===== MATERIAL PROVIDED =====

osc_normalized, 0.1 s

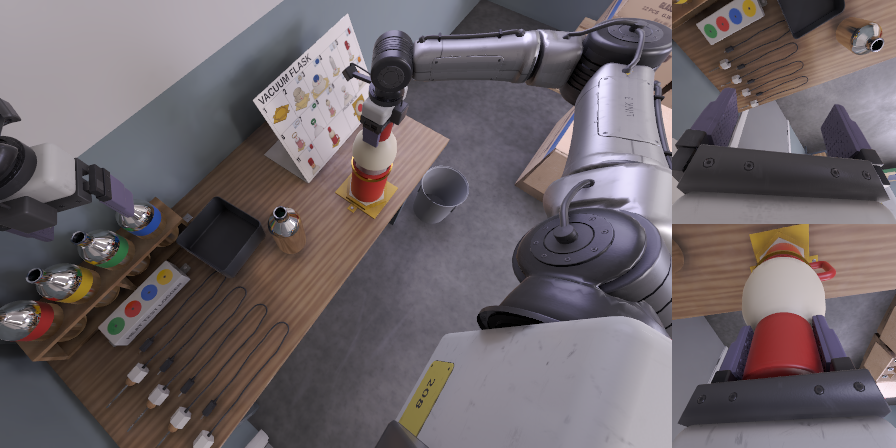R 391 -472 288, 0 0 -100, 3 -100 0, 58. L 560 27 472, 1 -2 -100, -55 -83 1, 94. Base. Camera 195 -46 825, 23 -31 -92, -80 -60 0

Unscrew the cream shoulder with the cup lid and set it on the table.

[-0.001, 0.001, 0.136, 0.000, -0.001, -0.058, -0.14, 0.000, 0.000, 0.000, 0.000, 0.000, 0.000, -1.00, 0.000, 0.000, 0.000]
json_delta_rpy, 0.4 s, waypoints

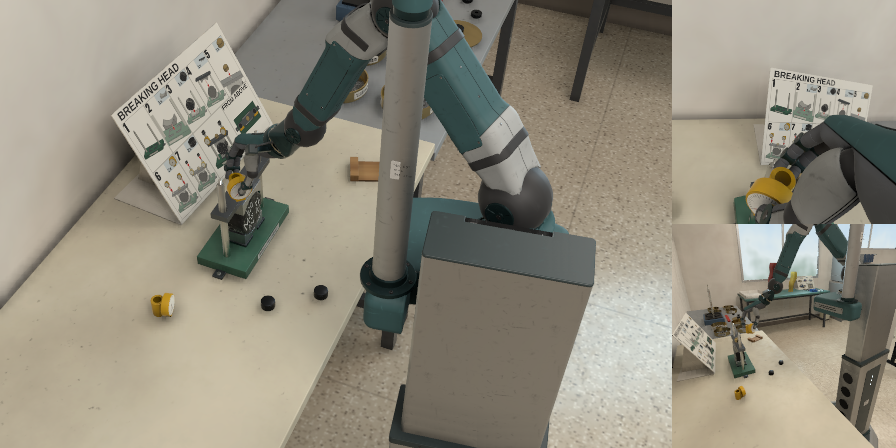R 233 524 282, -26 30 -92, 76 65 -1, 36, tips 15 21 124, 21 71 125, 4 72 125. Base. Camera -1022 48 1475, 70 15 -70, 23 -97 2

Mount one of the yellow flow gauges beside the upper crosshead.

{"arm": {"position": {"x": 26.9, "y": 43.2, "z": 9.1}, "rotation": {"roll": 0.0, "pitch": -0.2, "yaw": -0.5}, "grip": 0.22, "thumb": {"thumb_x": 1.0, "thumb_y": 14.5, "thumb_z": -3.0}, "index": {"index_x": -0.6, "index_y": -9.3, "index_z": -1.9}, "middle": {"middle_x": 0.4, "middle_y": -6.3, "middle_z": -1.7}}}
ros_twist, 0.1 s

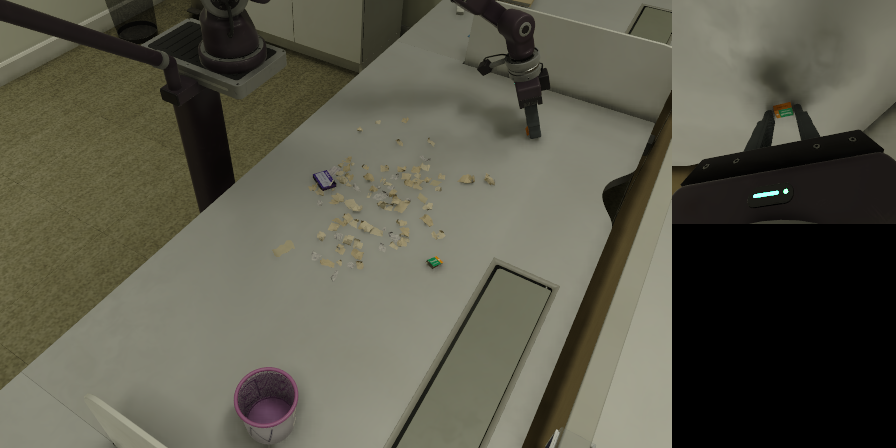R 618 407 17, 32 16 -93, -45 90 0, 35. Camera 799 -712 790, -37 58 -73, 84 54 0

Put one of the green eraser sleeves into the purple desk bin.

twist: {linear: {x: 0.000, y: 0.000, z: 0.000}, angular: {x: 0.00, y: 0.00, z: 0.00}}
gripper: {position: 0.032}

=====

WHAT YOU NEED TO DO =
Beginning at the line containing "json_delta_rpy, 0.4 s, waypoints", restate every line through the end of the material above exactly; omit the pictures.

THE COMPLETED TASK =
json_delta_rpy, 0.4 s, waypoints

R 233 524 282, -26 30 -92, 76 65 -1, 36, tips 15 21 124, 21 71 125, 4 72 125. Base. Camera -1022 48 1475, 70 15 -70, 23 -97 2

Mount one of the yellow flow gauges beside the upper crosshead.

{"arm": {"position": {"x": 26.9, "y": 43.2, "z": 9.1}, "rotation": {"roll": 0.0, "pitch": -0.2, "yaw": -0.5}, "grip": 0.22, "thumb": {"thumb_x": 1.0, "thumb_y": 14.5, "thumb_z": -3.0}, "index": {"index_x": -0.6, "index_y": -9.3, "index_z": -1.9}, "middle": {"middle_x": 0.4, "middle_y": -6.3, "middle_z": -1.7}}}
ros_twist, 0.1 s

R 618 407 17, 32 16 -93, -45 90 0, 35. Camera 799 -712 790, -37 58 -73, 84 54 0

Put one of the green eraser sleeves into the purple desk bin.

twist: {linear: {x: 0.000, y: 0.000, z: 0.000}, angular: {x: 0.00, y: 0.00, z: 0.00}}
gripper: {position: 0.032}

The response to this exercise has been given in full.